14. LLMs Reproduce Human Purchase Intent – Maier et al.
A study showing that language models can simulate human consumers with startling accuracy, predicting how real people would respond to brand surveys. This led to equal parts awe and dread. If models can mirror human intent this well, consumer research might soon become synthetic. It’s incredible science and an existential question about what happens when empathy itself gets outsourced.
15. Use This Map to Self-Evaluate Your Progress – Rich Decibels
A personal reflection tool that helps you measure growth without using metrics, more compass than checklist. I love ending with this one because it recenters the week. It’s a reminder that progress doesn’t have to be visible, measurable, or optimized. Sometimes it’s just movement in the right emotional direction.
This week’s reading list ended up orbiting a quiet but persistent question: what does control cost, and who pays for it?
From OpenAI’s legal paranoia to Uber’s accelerometer data exposing racialized road roughness, every piece circles the uneasy relationship between progress and power. We build systems meant to optimize the world, and then watch as they start optimizing us. Sometimes through convenience. Sometimes through exhaustion.

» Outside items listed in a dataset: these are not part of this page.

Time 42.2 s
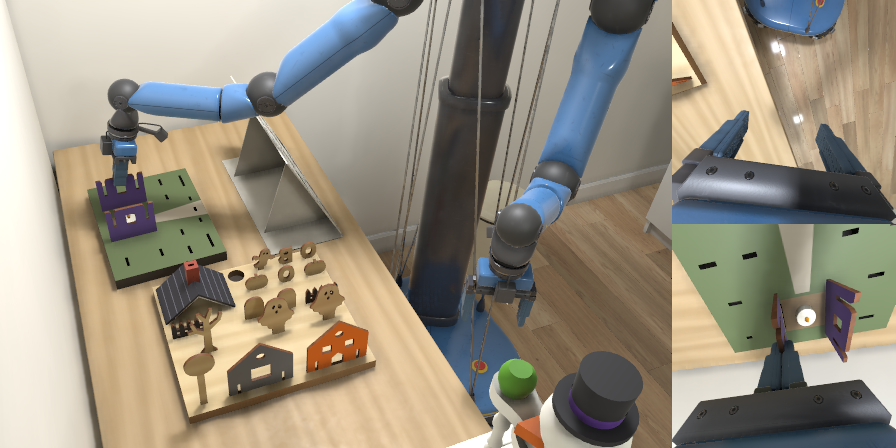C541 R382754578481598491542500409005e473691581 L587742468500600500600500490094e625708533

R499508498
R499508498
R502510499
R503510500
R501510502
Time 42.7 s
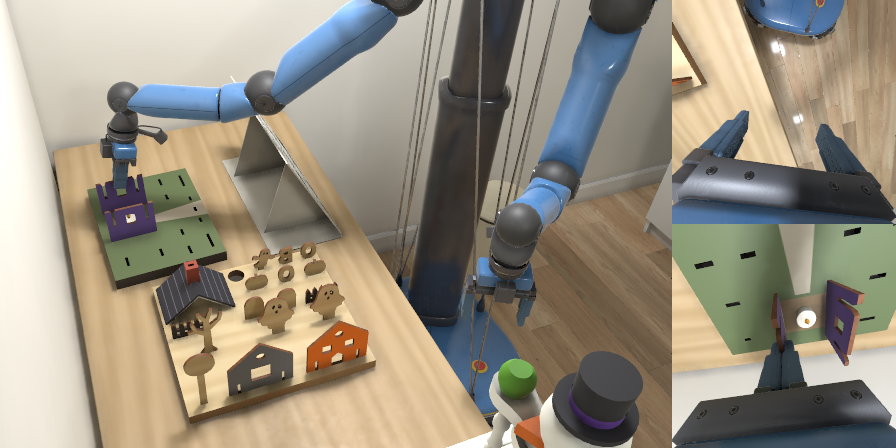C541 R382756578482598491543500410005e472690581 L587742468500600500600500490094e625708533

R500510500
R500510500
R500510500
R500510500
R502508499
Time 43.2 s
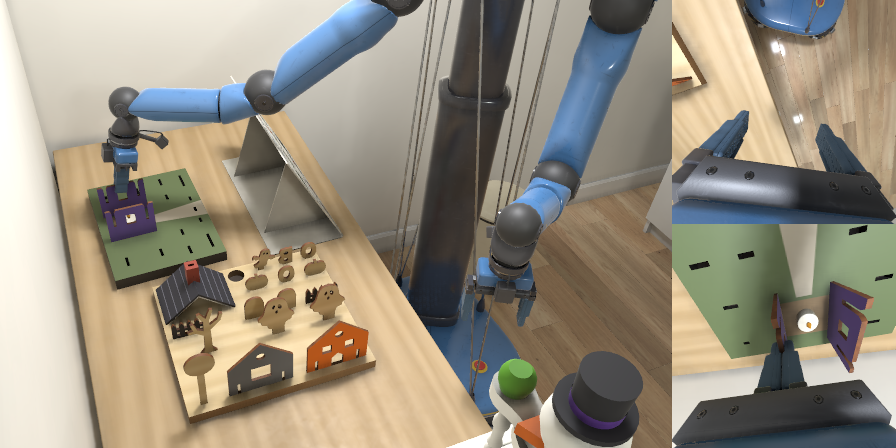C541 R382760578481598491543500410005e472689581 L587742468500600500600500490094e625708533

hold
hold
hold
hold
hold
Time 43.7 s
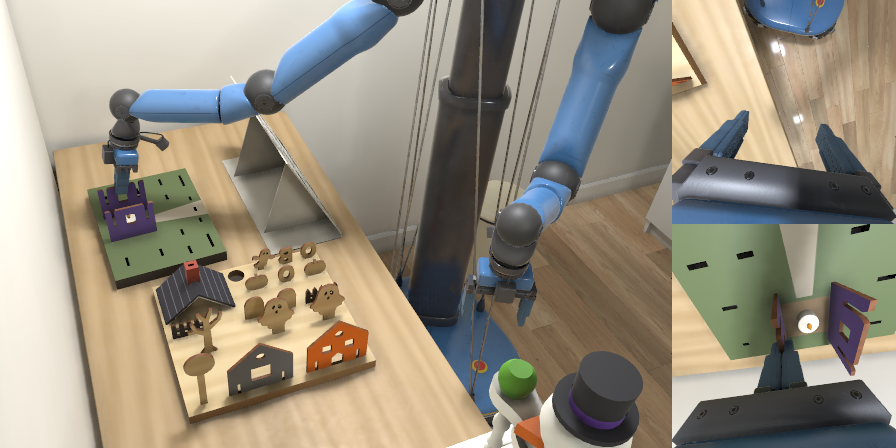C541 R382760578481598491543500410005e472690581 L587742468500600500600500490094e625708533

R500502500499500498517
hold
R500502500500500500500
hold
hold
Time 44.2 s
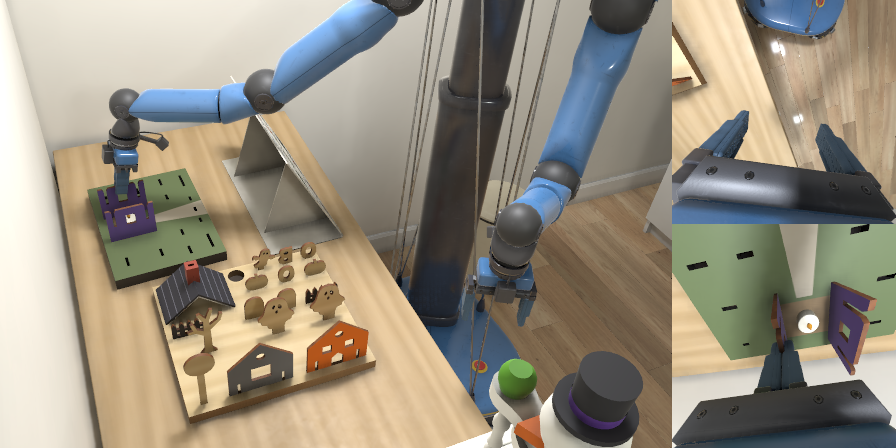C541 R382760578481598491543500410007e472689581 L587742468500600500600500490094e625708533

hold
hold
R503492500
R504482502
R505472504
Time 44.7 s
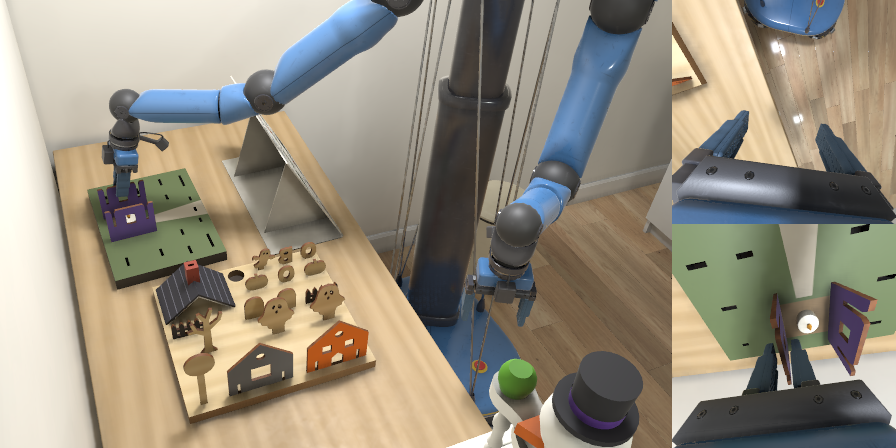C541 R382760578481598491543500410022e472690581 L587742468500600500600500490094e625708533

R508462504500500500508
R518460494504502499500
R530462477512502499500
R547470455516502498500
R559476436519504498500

There’s a strange poetry to how these essays talk to each other. The B-lane swimmer learning to move at her own pace sits right beside Amy Coded’s confession about consumer fatigue. The rough roads of Black neighborhoods in America echo the invisible biases embedded in large language models. Even the studies on LLM addiction and synthetic market research ask a human question in disguise: when does learning become compulsion? When does simulation become replacement?
Reading them together reminded me that intelligence, human or artificial, means very little without restraint. That friction isn’t failure; it’s the proof that we’re still steering.